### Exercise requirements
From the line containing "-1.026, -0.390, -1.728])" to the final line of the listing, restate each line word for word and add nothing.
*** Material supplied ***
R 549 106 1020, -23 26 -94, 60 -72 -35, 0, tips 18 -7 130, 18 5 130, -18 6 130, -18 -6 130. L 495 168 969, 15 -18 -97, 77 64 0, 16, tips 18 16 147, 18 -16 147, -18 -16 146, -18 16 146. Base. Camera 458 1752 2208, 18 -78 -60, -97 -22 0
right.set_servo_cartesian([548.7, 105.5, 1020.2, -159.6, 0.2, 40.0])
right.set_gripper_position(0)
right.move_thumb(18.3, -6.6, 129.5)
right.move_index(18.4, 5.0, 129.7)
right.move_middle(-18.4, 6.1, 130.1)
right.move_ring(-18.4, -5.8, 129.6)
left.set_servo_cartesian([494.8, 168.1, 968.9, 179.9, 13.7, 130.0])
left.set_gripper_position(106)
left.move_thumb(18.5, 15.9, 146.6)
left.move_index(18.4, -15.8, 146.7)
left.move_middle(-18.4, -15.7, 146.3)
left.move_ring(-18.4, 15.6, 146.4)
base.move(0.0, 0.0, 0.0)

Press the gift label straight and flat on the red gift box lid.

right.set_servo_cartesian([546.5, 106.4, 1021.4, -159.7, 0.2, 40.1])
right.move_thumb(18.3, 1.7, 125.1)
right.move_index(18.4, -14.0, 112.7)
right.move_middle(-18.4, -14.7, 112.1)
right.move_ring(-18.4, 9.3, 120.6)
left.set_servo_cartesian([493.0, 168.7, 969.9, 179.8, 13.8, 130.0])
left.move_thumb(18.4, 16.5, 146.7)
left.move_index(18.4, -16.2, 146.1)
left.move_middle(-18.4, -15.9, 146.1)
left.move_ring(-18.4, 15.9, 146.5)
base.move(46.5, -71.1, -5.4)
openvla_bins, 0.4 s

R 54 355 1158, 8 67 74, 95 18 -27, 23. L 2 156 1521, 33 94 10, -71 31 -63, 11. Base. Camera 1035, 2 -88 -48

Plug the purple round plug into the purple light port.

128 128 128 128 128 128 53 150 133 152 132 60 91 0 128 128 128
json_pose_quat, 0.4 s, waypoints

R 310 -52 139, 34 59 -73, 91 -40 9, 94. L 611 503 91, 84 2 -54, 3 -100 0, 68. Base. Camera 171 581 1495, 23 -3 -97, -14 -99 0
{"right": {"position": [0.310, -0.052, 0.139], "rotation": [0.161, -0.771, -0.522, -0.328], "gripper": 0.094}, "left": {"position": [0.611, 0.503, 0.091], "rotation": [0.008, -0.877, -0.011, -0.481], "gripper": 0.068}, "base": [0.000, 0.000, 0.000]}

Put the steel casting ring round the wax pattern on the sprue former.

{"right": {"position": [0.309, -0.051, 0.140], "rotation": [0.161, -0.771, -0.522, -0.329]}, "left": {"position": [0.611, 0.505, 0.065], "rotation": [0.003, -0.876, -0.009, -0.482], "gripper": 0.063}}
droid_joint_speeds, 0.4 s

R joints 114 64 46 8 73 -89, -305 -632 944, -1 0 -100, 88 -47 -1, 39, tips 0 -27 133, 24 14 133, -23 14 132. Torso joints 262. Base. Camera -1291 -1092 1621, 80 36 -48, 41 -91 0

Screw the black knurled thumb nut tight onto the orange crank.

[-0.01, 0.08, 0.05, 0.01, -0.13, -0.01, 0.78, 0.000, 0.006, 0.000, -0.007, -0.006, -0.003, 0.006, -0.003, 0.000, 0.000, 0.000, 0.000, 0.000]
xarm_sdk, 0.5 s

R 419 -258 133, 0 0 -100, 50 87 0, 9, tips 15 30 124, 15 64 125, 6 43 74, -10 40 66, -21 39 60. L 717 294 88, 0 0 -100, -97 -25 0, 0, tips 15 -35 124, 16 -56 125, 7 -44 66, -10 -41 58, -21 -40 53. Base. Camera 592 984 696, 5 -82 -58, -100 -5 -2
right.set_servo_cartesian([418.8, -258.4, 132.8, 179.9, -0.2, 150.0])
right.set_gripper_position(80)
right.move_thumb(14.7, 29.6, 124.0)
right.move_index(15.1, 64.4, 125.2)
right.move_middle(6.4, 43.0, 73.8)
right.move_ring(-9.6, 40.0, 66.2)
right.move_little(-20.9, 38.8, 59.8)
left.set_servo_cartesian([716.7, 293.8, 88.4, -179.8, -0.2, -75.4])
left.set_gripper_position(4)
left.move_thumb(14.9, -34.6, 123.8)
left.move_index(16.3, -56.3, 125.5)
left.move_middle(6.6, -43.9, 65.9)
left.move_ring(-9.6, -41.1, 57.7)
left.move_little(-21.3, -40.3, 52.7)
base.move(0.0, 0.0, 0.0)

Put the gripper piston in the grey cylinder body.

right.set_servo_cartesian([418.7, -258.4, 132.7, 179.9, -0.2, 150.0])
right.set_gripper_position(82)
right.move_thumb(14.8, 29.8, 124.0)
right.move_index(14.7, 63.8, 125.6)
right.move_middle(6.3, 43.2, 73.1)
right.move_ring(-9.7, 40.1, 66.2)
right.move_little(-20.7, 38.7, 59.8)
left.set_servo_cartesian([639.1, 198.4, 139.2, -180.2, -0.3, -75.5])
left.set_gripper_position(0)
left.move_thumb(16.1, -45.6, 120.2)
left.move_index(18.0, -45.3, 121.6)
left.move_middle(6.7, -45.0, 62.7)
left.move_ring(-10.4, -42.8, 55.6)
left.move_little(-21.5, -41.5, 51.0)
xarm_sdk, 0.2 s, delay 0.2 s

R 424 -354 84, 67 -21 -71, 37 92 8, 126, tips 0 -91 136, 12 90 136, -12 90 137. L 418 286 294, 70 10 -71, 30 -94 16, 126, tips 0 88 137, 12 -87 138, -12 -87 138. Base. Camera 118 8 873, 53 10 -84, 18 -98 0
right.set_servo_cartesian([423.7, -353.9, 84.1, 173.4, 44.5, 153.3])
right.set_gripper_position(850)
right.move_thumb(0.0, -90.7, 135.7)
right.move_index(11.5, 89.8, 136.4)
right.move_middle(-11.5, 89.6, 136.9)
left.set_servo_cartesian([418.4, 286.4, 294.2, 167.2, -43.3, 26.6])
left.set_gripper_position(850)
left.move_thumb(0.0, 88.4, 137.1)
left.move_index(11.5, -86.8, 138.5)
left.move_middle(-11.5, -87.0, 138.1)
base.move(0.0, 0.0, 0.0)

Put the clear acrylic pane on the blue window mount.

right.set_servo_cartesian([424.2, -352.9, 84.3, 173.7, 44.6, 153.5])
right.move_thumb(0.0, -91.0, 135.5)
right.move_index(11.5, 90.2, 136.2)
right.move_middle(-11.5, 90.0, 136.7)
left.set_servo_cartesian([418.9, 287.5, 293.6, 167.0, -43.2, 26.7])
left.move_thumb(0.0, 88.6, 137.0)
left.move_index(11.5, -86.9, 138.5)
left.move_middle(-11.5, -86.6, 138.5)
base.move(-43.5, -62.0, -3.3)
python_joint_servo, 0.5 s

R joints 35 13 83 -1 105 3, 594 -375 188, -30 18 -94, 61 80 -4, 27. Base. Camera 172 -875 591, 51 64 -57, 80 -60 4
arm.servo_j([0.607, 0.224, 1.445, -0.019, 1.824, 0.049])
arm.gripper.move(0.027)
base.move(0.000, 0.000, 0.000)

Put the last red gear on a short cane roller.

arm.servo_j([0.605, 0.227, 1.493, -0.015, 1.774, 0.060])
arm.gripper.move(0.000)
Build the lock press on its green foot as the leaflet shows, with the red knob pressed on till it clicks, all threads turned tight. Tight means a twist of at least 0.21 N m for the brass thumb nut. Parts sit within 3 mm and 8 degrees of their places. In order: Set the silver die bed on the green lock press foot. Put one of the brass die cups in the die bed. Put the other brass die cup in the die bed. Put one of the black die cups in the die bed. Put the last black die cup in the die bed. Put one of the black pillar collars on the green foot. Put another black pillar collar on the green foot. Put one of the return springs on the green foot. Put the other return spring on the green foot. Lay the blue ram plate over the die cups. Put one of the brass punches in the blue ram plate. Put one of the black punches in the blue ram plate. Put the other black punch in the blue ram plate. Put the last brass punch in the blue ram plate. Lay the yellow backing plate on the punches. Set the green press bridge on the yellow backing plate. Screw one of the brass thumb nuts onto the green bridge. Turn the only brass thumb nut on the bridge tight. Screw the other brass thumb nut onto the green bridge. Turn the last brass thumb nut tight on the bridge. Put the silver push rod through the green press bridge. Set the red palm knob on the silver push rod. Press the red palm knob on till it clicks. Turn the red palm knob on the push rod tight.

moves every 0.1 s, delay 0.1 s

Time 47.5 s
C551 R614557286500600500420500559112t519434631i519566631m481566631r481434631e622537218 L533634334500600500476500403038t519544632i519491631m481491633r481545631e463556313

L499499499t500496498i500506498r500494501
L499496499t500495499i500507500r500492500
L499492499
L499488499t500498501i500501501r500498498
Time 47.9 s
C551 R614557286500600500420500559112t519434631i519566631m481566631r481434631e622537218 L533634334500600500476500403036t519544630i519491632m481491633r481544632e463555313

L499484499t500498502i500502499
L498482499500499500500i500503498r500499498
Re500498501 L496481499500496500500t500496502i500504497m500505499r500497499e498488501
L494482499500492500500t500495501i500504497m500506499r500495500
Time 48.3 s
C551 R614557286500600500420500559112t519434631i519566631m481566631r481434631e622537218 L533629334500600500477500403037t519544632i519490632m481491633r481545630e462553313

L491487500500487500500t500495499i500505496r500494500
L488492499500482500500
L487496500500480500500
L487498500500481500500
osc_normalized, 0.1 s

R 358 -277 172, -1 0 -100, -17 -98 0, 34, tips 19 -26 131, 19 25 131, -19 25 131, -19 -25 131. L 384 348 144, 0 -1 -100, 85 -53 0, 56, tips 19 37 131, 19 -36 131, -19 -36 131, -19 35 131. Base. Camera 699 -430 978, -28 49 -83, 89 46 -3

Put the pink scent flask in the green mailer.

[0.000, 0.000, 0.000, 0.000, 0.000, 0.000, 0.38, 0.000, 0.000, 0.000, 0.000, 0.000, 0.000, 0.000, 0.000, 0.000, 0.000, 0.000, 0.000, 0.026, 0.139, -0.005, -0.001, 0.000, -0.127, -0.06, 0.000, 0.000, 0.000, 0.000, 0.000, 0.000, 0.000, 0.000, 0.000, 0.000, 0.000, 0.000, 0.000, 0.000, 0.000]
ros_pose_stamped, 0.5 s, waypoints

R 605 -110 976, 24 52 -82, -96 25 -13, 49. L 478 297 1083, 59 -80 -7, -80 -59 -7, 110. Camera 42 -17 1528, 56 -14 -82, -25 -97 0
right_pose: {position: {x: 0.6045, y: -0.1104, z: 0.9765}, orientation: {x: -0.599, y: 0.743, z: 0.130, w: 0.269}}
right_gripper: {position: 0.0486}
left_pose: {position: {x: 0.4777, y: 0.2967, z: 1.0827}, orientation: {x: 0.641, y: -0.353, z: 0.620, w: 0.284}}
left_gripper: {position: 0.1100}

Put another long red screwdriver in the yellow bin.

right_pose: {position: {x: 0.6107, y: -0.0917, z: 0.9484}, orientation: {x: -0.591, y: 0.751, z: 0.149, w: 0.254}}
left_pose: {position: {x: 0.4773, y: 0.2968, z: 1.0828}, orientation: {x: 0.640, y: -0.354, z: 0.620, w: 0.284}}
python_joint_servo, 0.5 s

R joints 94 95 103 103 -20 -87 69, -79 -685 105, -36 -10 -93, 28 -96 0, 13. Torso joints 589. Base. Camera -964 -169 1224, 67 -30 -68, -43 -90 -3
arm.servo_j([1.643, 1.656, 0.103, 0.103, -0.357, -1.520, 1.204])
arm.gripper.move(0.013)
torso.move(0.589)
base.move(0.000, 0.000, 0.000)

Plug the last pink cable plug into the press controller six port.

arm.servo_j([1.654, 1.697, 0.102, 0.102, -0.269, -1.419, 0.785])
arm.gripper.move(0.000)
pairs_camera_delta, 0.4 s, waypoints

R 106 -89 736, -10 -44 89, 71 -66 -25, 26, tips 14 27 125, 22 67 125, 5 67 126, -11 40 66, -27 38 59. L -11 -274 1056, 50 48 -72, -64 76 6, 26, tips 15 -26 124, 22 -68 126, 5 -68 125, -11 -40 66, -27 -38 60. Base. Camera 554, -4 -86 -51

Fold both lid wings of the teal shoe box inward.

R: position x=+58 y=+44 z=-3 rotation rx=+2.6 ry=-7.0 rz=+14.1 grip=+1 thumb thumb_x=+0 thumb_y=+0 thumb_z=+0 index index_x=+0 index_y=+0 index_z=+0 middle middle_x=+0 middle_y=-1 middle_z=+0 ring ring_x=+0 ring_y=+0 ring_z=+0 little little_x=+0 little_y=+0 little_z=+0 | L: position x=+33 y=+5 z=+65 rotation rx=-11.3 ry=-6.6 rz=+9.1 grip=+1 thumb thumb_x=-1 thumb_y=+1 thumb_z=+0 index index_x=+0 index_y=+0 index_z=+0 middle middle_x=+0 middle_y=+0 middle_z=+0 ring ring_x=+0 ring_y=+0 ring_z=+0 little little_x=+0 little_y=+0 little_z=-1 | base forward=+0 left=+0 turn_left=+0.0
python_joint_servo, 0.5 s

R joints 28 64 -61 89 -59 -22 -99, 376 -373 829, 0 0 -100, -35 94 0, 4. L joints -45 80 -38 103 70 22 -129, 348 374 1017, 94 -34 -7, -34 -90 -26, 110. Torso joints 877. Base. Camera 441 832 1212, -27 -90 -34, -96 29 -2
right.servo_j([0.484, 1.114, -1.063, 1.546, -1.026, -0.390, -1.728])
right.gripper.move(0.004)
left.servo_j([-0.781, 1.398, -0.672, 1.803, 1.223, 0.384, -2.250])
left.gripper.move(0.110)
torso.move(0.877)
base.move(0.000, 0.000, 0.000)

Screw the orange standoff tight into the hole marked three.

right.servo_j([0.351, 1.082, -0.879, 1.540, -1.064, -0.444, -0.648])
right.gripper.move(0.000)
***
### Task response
right.servo_j([0.484, 1.114, -1.063, 1.546, -1.026, -0.390, -1.728])
right.gripper.move(0.004)
left.servo_j([-0.781, 1.398, -0.672, 1.803, 1.223, 0.384, -2.250])
left.gripper.move(0.110)
torso.move(0.877)
base.move(0.000, 0.000, 0.000)

Screw the orange standoff tight into the hole marked three.

right.servo_j([0.351, 1.082, -0.879, 1.540, -1.064, -0.444, -0.648])
right.gripper.move(0.000)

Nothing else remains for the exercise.